Developing a processor with two different types of core is not a new concept – there are billions of smartphones that have exactly that inside them, running Android or iOS, as well as IoT and embedded systems. We’ve also seen it on Windows, cropping up on Qualcomm’s Windows on Snapdragon mobile notebooks, as well as Intel’s previous Lakefield design. Lakefield was the first x86 hybrid design in that context, and Alder Lake is the more mass-market realization of that plan.

A processor with two different types of core disrupts the typical view of how we might assume a computer works. At the basic level, it has been taught that a modern machine is consistent – every CPU has the same performance, processes the same data at the same rate, has the same latency to memory, the same latency to each other, and everything is equal. This is a straightforward homogenous design that’s very easy to write software for.
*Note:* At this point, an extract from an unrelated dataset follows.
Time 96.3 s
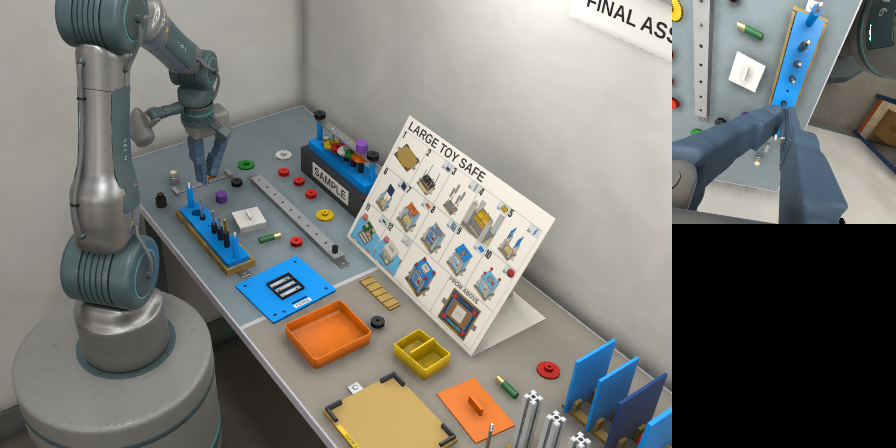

Once we start considering that not every core has the same latency to memory, moving up to a situation where there are different aspects of a chip that do different things at different speeds and efficiencies, now we move into a heterogeneous design scenario. In this instance, it becomes more complex to understand what resources are available, and how to use them in the best light. Obviously, it makes sense to make it all transparent to the user.

With Intel’s Alder Lake, we have two types of cores: high performance/P-cores, built on the Golden Cove microarchitecture, and high efficiency/E-cores, built on the Gracemont microarchitecture. Each of these cores are designed for different optimization points – P-cores have a super-wide performance window and go for peak performance, while E-cores focus on saving power at half the frequency, or lower, where the P-core might be inefficient.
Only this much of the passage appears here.